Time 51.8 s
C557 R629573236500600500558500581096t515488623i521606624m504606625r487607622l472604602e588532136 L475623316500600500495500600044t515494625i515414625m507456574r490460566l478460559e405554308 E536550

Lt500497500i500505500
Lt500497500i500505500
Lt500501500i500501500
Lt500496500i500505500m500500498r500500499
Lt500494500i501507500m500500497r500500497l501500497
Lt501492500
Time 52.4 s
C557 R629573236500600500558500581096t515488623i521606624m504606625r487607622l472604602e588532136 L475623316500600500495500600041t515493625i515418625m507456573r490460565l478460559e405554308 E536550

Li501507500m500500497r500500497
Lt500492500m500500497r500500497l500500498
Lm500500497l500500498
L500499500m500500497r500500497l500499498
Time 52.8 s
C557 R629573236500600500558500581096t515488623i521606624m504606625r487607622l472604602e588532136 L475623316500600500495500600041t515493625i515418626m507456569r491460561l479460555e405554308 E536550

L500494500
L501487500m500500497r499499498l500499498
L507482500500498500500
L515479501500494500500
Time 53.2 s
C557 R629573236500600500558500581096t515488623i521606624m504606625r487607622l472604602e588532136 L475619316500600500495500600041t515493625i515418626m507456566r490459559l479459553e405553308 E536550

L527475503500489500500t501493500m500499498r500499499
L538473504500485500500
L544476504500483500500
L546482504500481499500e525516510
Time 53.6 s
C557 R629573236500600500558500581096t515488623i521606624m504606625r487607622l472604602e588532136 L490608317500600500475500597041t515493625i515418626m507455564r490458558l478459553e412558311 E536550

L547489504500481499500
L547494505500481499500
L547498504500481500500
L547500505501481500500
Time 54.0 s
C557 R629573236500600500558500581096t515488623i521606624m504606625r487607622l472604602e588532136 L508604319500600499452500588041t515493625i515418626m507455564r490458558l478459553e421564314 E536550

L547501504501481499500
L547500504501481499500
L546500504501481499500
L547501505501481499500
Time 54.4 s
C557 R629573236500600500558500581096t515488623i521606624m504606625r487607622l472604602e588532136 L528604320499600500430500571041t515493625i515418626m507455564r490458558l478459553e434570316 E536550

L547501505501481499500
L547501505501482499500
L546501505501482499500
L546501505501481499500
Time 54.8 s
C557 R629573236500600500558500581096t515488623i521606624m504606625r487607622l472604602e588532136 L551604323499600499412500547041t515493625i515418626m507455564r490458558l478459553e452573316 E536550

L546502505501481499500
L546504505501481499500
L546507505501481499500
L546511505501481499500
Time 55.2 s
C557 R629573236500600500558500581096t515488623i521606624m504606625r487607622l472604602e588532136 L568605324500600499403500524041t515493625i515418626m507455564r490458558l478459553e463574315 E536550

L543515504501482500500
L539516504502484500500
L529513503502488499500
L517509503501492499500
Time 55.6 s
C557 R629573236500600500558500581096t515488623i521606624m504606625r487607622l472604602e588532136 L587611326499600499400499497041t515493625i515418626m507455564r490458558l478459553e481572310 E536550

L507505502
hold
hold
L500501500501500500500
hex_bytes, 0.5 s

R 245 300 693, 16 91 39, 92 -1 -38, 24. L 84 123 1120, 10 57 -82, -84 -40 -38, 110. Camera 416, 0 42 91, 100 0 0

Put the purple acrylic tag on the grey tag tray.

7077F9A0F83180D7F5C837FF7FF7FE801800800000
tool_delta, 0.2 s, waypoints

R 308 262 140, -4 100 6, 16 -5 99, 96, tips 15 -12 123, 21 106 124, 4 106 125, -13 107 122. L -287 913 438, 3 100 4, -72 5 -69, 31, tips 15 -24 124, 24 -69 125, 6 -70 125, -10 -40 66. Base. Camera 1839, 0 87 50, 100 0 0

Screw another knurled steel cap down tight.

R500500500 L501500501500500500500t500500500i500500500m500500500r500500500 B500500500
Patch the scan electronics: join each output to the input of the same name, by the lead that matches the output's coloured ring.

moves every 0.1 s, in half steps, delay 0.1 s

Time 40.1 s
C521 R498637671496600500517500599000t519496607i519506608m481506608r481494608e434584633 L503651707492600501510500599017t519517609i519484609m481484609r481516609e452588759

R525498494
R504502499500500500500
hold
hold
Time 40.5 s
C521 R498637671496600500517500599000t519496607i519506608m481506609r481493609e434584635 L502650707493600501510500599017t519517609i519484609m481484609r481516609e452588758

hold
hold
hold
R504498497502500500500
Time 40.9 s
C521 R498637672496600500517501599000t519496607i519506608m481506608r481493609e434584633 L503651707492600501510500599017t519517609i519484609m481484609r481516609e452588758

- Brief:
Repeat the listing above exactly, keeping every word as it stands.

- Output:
Time 51.8 s
C557 R629573236500600500558500581096t515488623i521606624m504606625r487607622l472604602e588532136 L475623316500600500495500600044t515494625i515414625m507456574r490460566l478460559e405554308 E536550

Lt500497500i500505500
Lt500497500i500505500
Lt500501500i500501500
Lt500496500i500505500m500500498r500500499
Lt500494500i501507500m500500497r500500497l501500497
Lt501492500
Time 52.4 s
C557 R629573236500600500558500581096t515488623i521606624m504606625r487607622l472604602e588532136 L475623316500600500495500600041t515493625i515418625m507456573r490460565l478460559e405554308 E536550

Li501507500m500500497r500500497
Lt500492500m500500497r500500497l500500498
Lm500500497l500500498
L500499500m500500497r500500497l500499498
Time 52.8 s
C557 R629573236500600500558500581096t515488623i521606624m504606625r487607622l472604602e588532136 L475623316500600500495500600041t515493625i515418626m507456569r491460561l479460555e405554308 E536550

L500494500
L501487500m500500497r499499498l500499498
L507482500500498500500
L515479501500494500500
Time 53.2 s
C557 R629573236500600500558500581096t515488623i521606624m504606625r487607622l472604602e588532136 L475619316500600500495500600041t515493625i515418626m507456566r490459559l479459553e405553308 E536550

L527475503500489500500t501493500m500499498r500499499
L538473504500485500500
L544476504500483500500
L546482504500481499500e525516510
Time 53.6 s
C557 R629573236500600500558500581096t515488623i521606624m504606625r487607622l472604602e588532136 L490608317500600500475500597041t515493625i515418626m507455564r490458558l478459553e412558311 E536550

L547489504500481499500
L547494505500481499500
L547498504500481500500
L547500505501481500500
Time 54.0 s
C557 R629573236500600500558500581096t515488623i521606624m504606625r487607622l472604602e588532136 L508604319500600499452500588041t515493625i515418626m507455564r490458558l478459553e421564314 E536550

L547501504501481499500
L547500504501481499500
L546500504501481499500
L547501505501481499500
Time 54.4 s
C557 R629573236500600500558500581096t515488623i521606624m504606625r487607622l472604602e588532136 L528604320499600500430500571041t515493625i515418626m507455564r490458558l478459553e434570316 E536550

L547501505501481499500
L547501505501482499500
L546501505501482499500
L546501505501481499500
Time 54.8 s
C557 R629573236500600500558500581096t515488623i521606624m504606625r487607622l472604602e588532136 L551604323499600499412500547041t515493625i515418626m507455564r490458558l478459553e452573316 E536550

L546502505501481499500
L546504505501481499500
L546507505501481499500
L546511505501481499500
Time 55.2 s
C557 R629573236500600500558500581096t515488623i521606624m504606625r487607622l472604602e588532136 L568605324500600499403500524041t515493625i515418626m507455564r490458558l478459553e463574315 E536550

L543515504501482500500
L539516504502484500500
L529513503502488499500
L517509503501492499500
Time 55.6 s
C557 R629573236500600500558500581096t515488623i521606624m504606625r487607622l472604602e588532136 L587611326499600499400499497041t515493625i515418626m507455564r490458558l478459553e481572310 E536550

L507505502
hold
hold
L500501500501500500500
hex_bytes, 0.5 s

R 245 300 693, 16 91 39, 92 -1 -38, 24. L 84 123 1120, 10 57 -82, -84 -40 -38, 110. Camera 416, 0 42 91, 100 0 0

Put the purple acrylic tag on the grey tag tray.

7077F9A0F83180D7F5C837FF7FF7FE801800800000
tool_delta, 0.2 s, waypoints

R 308 262 140, -4 100 6, 16 -5 99, 96, tips 15 -12 123, 21 106 124, 4 106 125, -13 107 122. L -287 913 438, 3 100 4, -72 5 -69, 31, tips 15 -24 124, 24 -69 125, 6 -70 125, -10 -40 66. Base. Camera 1839, 0 87 50, 100 0 0

Screw another knurled steel cap down tight.

R500500500 L501500501500500500500t500500500i500500500m500500500r500500500 B500500500
Patch the scan electronics: join each output to the input of the same name, by the lead that matches the output's coloured ring.

moves every 0.1 s, in half steps, delay 0.1 s

Time 40.1 s
C521 R498637671496600500517500599000t519496607i519506608m481506608r481494608e434584633 L503651707492600501510500599017t519517609i519484609m481484609r481516609e452588759

R525498494
R504502499500500500500
hold
hold
Time 40.5 s
C521 R498637671496600500517500599000t519496607i519506608m481506609r481493609e434584635 L502650707493600501510500599017t519517609i519484609m481484609r481516609e452588758

hold
hold
hold
R504498497502500500500
Time 40.9 s
C521 R498637672496600500517501599000t519496607i519506608m481506608r481493609e434584633 L503651707492600501510500599017t519517609i519484609m481484609r481516609e452588758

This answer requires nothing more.